Real Name: Frank Rudolph Olson
Nicknames: No known nicknames
Location: New York, New York
Date: November 28, 1953

Case

Details: Forty-three-year-old Frank Olson was a biochemist working for the Special Operations Division at Fort Detrick in Frederick, Maryland in the 1950s. As Deputy Acting Head of Special Operations for the CIA, he was investigating the use of psychoactive drugs. In November 1953, he went to a conference with two of his colleagues. When he returned, his family noticed that he was severely depressed. He told his wife, Alice, that he had done something wrong, but he could not tell her what. His boss believed that he was on the verge of a nervous breakdown. He took him to New York City for treatment. For unknown reasons, he did not contact his family for a week. On November 28, 1953, while sharing a room with Dr. Robert Lashbrook, he apparently fell or jumped to his death from the thirteenth story window of the Hotel Stadler. He left behind Alice and their three children.
From the beginning, Frank's family was suspicious of his death. The night manager of the hotel, Armond Pastore, was also suspicious. He was one of the people who had found Frank on the street. Frank was apparently trying to tell him something, but he could not get out what he wanted to say. When Armond looked up, he saw the window of Frank's room. He noticed that the window shade was stuck through it.

The window from which Frank reportedly jumped.

Armond took the police up to their room, where they found Lashbrook sitting on the toilet in his underwear with a shocked look on his face. Lashbrook claimed that he only heard the sound of a crash. Armond thought it was strange that Frank actually jumped out of a closed window to his death. In most suicides, the individual opens the window before jumping out. For years, Frank's family were not told of Armond's account of that night.
In 1975, a government commission was formed to investigate past abuses by the CIA. One of the reports mentioned a scientist who had jumped out of a window ten days after being dosed with LSD. That scientist was determined to be Frank. Over the next year, Frank's family received an apology from then-President Gerald Ford, along with a $750,000 check from the government. They also met with then-CIA chief William Colby. He gave them documents about the last days of Frank's life.
Frank's family learned that he had gone to a retreat in Deep Creek Lake, Maryland, with several other scientists. They were told that they were meeting to discuss ongoing research.
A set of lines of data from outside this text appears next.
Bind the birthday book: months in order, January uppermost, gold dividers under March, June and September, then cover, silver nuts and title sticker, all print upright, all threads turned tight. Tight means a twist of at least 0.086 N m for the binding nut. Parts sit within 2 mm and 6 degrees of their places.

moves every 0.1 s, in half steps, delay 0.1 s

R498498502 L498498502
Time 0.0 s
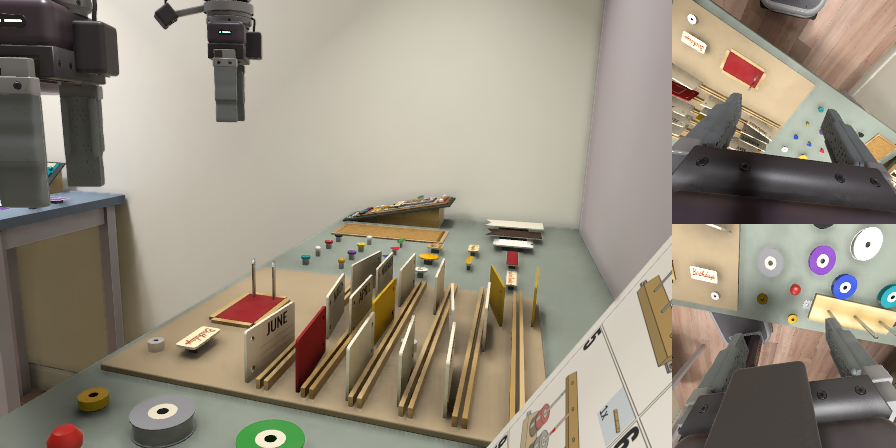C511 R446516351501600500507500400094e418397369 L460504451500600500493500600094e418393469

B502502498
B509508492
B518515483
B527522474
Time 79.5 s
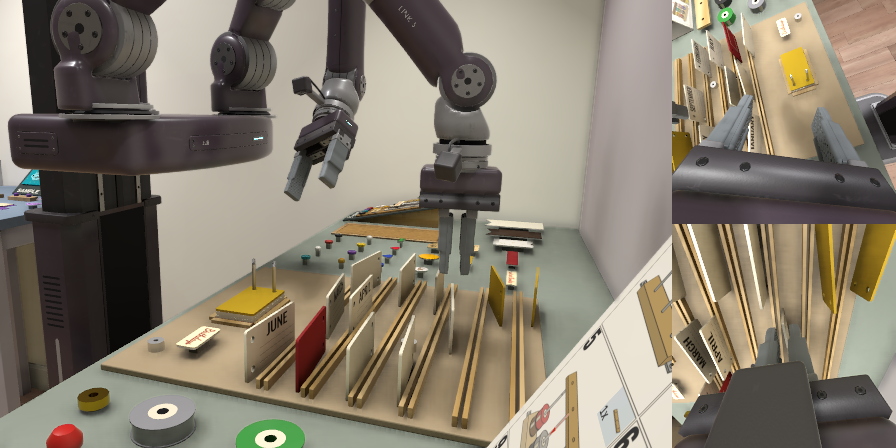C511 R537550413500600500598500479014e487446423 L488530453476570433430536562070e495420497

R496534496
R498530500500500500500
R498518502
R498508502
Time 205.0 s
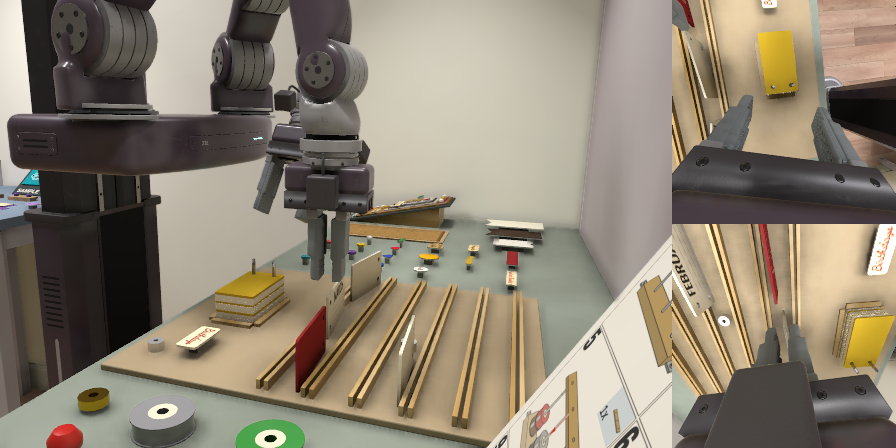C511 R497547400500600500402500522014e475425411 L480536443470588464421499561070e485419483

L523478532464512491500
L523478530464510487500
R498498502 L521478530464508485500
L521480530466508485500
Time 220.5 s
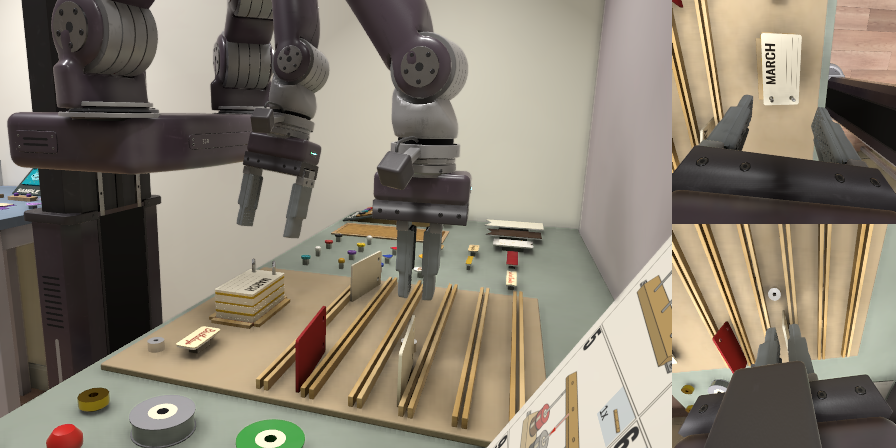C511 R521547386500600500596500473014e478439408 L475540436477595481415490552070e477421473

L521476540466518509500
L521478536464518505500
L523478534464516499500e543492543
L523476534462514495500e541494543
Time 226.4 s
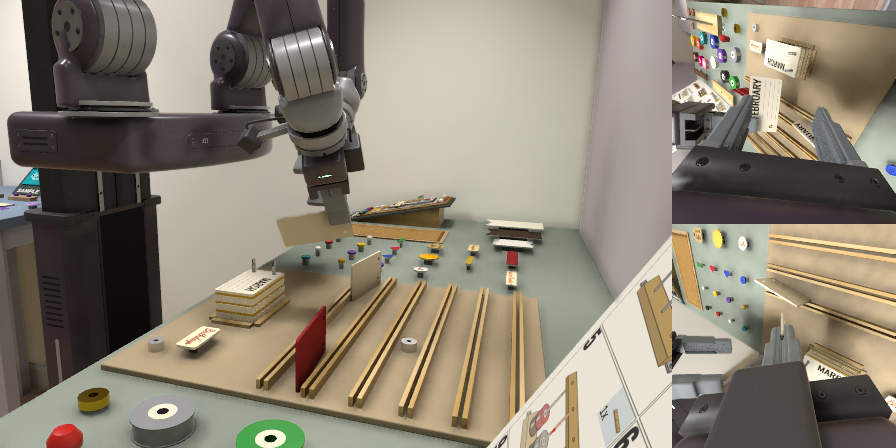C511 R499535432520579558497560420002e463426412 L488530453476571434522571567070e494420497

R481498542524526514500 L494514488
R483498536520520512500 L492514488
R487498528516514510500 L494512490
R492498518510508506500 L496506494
However, the real purpose of the meeting was for the CIA to secretly give them doses of LSD without their knowledge or consent. They did this to see what their reactions would be. Frank's family learned that the LSD had been slipped into an after dinner drink by either CIA Technical Services Director Sidney Gottlieb or his deputy, Dr. Lashbrook.
The CIA feared that the Soviet Union was using LSD on captured CIA operatives. Gottlieb believed that his experiment would help prepare American operatives if they are given LSD by the Soviet Union. Eight of the ten scientists were given the LSD. Some of them, including Frank, were not told about the test. When Gottlieb informed the men about the laced drinks. Frank became enraged about the experiment. A week later, he met with a doctor for the CIA. Dr. Lashbrook and Frank's boss accompanied him to the doctor's visit. He told the doctor that he believed that he was being followed.
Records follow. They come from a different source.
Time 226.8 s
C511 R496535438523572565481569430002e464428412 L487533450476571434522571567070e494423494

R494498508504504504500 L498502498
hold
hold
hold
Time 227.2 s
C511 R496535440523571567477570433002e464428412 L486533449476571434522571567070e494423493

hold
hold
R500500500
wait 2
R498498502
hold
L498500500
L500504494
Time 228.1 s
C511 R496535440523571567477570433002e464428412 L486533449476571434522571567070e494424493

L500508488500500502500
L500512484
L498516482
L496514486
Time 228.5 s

Frank's family found that more suspicious activities occurred after his death. They learned that Lashbrook never called for help that night. However, he did make a disturbing call, which was overheard by the hotel operator. During the 1950s, a person would call the operator, who would connect them to the person they want to reach. The operator would then listen to make sure the call went through. In this instance, the hotel operator overheard Lashbrook saying, "Well, he's gone," The man on the other end said, "That's too bad." They both then hung up.
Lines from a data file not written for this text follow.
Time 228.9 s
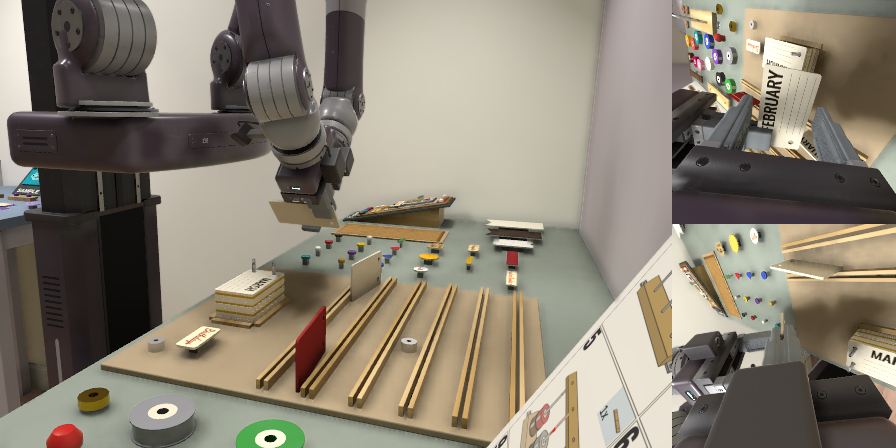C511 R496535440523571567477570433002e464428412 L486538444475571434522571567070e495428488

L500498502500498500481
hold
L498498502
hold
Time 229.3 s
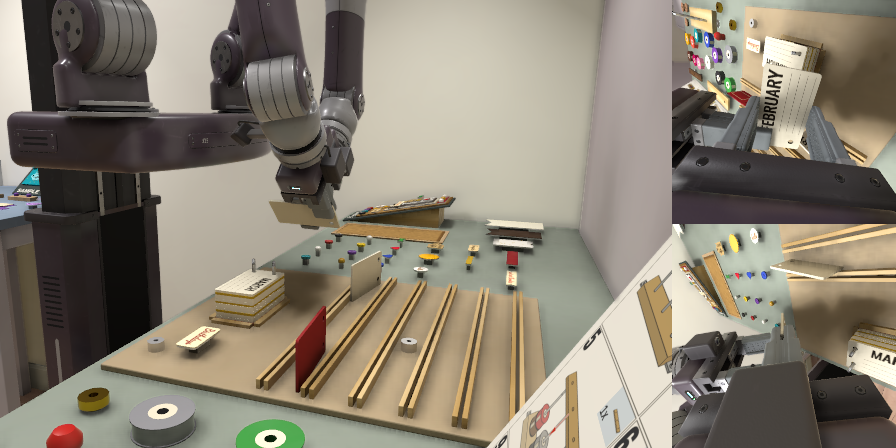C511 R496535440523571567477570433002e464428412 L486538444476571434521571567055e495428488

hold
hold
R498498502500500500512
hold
Frank's family believe that he was considered a security risk. They believe that he was killed to keep him from revealing information about the experiment. While in New York City, he apparently was suffering from delusions and was hearing voices. One night, he threw out all of his identification and money. His family believes that, even if his death was a suicide, the CIA was still negligent and directly caused his death by keeping him secluded in a thirteen story hotel room.
In 1993, Alice passed away. Their children had his body exhumed so that he could be buried next to her. Before he was re-interred, they asked forensic scientist James Starrs to perform an autopsy. Frank's body appeared to be in perfect condition for analysis. As part of his investigation, Starrs and his colleagues went to the hotel to determine whether or not Frank could have committed suicide by smashing through a window.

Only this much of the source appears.